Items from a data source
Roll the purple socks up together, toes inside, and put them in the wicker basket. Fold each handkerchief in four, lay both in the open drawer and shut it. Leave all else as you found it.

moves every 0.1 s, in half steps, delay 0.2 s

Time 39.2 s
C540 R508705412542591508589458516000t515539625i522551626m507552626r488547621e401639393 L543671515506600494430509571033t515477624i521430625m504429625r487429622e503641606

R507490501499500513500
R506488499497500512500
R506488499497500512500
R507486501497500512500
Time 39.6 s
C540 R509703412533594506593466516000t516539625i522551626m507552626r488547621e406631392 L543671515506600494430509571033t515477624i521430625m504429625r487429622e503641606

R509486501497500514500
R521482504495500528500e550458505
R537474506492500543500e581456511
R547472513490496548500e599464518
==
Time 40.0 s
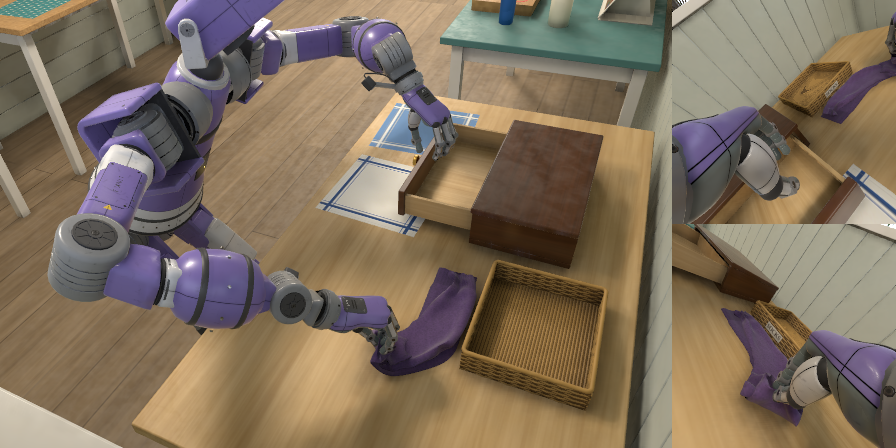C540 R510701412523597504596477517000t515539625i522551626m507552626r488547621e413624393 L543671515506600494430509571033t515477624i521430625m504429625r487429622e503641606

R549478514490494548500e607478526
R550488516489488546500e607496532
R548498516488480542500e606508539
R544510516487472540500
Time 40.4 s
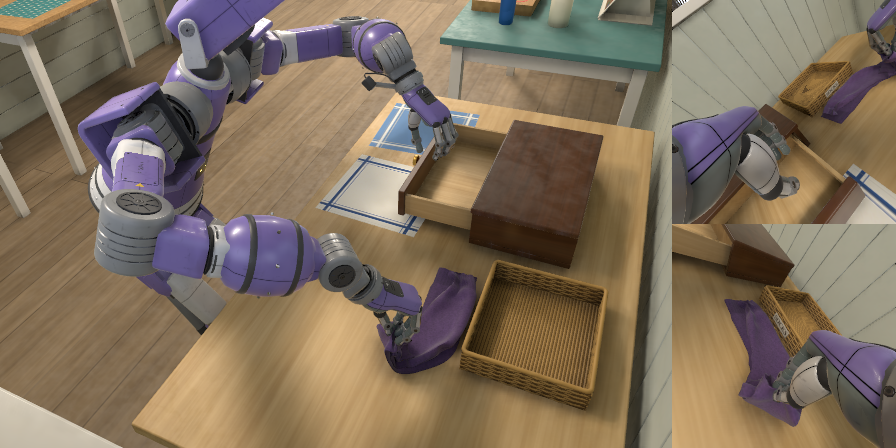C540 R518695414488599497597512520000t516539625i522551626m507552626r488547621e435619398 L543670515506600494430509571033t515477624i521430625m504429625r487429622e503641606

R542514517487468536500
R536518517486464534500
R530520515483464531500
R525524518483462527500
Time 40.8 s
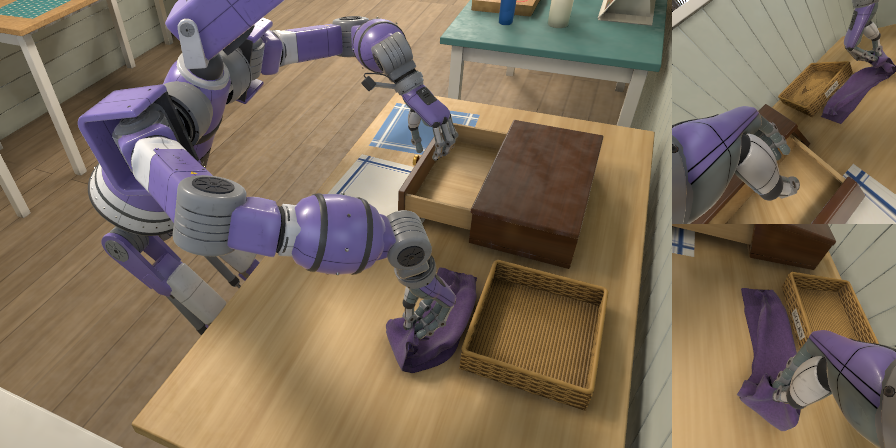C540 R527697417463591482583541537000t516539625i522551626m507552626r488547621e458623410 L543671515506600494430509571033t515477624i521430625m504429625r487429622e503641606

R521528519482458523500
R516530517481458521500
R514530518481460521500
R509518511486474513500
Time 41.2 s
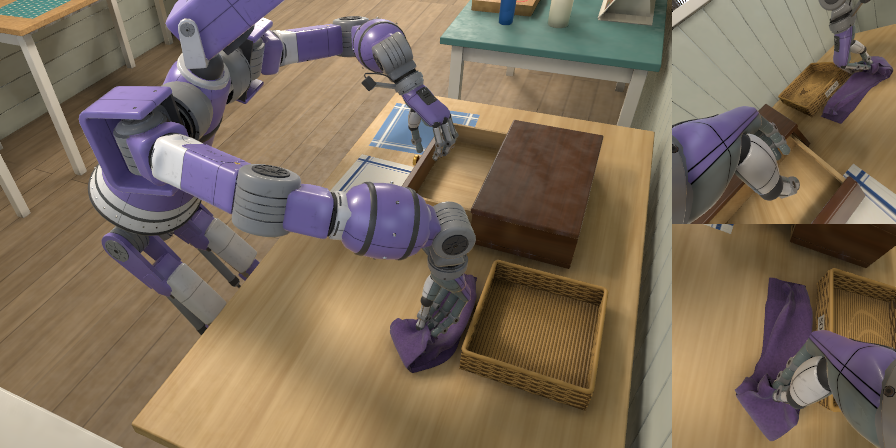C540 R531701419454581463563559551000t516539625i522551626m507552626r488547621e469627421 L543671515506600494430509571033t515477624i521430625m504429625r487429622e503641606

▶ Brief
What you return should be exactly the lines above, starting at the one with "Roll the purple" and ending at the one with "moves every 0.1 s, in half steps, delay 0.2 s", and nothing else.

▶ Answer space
Roll the purple socks up together, toes inside, and put them in the wicker basket. Fold each handkerchief in four, lay both in the open drawer and shut it. Leave all else as you found it.

moves every 0.1 s, in half steps, delay 0.2 s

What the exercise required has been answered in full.